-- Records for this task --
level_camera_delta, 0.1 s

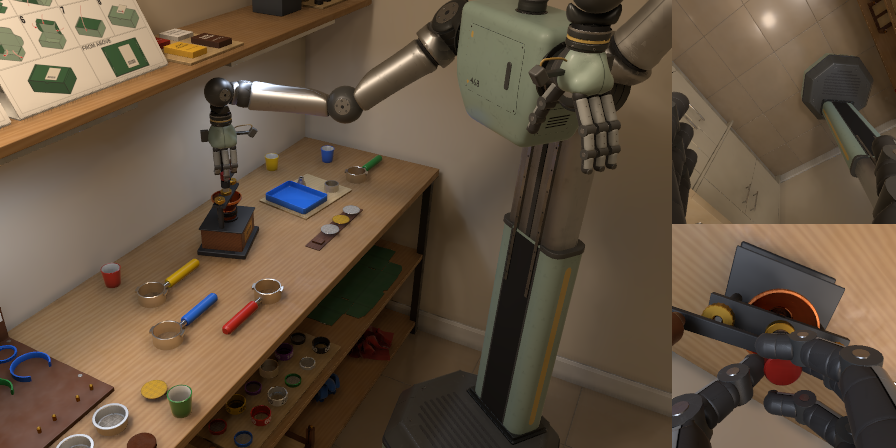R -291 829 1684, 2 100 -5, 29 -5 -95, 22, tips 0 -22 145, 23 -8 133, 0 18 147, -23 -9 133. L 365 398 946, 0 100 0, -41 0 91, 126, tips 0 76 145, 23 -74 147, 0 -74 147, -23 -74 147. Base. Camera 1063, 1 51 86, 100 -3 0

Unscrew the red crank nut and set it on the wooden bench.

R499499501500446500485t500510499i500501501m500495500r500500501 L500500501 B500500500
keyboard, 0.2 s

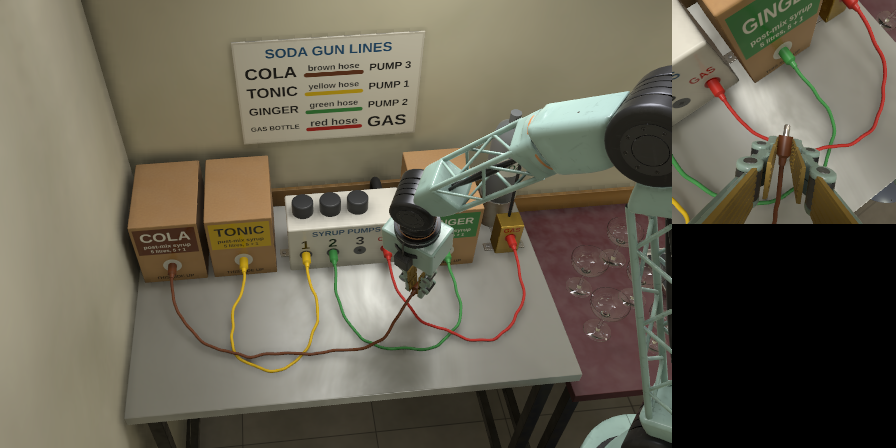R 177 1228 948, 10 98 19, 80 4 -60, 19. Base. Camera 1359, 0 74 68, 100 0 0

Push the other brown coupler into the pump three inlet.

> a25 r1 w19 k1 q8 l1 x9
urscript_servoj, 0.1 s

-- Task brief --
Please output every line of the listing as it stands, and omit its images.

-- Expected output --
level_camera_delta, 0.1 s

R -291 829 1684, 2 100 -5, 29 -5 -95, 22, tips 0 -22 145, 23 -8 133, 0 18 147, -23 -9 133. L 365 398 946, 0 100 0, -41 0 91, 126, tips 0 76 145, 23 -74 147, 0 -74 147, -23 -74 147. Base. Camera 1063, 1 51 86, 100 -3 0

Unscrew the red crank nut and set it on the wooden bench.

R499499501500446500485t500510499i500501501m500495500r500500501 L500500501 B500500500
keyboard, 0.2 s

R 177 1228 948, 10 98 19, 80 4 -60, 19. Base. Camera 1359, 0 74 68, 100 0 0

Push the other brown coupler into the pump three inlet.

> a25 r1 w19 k1 q8 l1 x9
urscript_servoj, 0.1 s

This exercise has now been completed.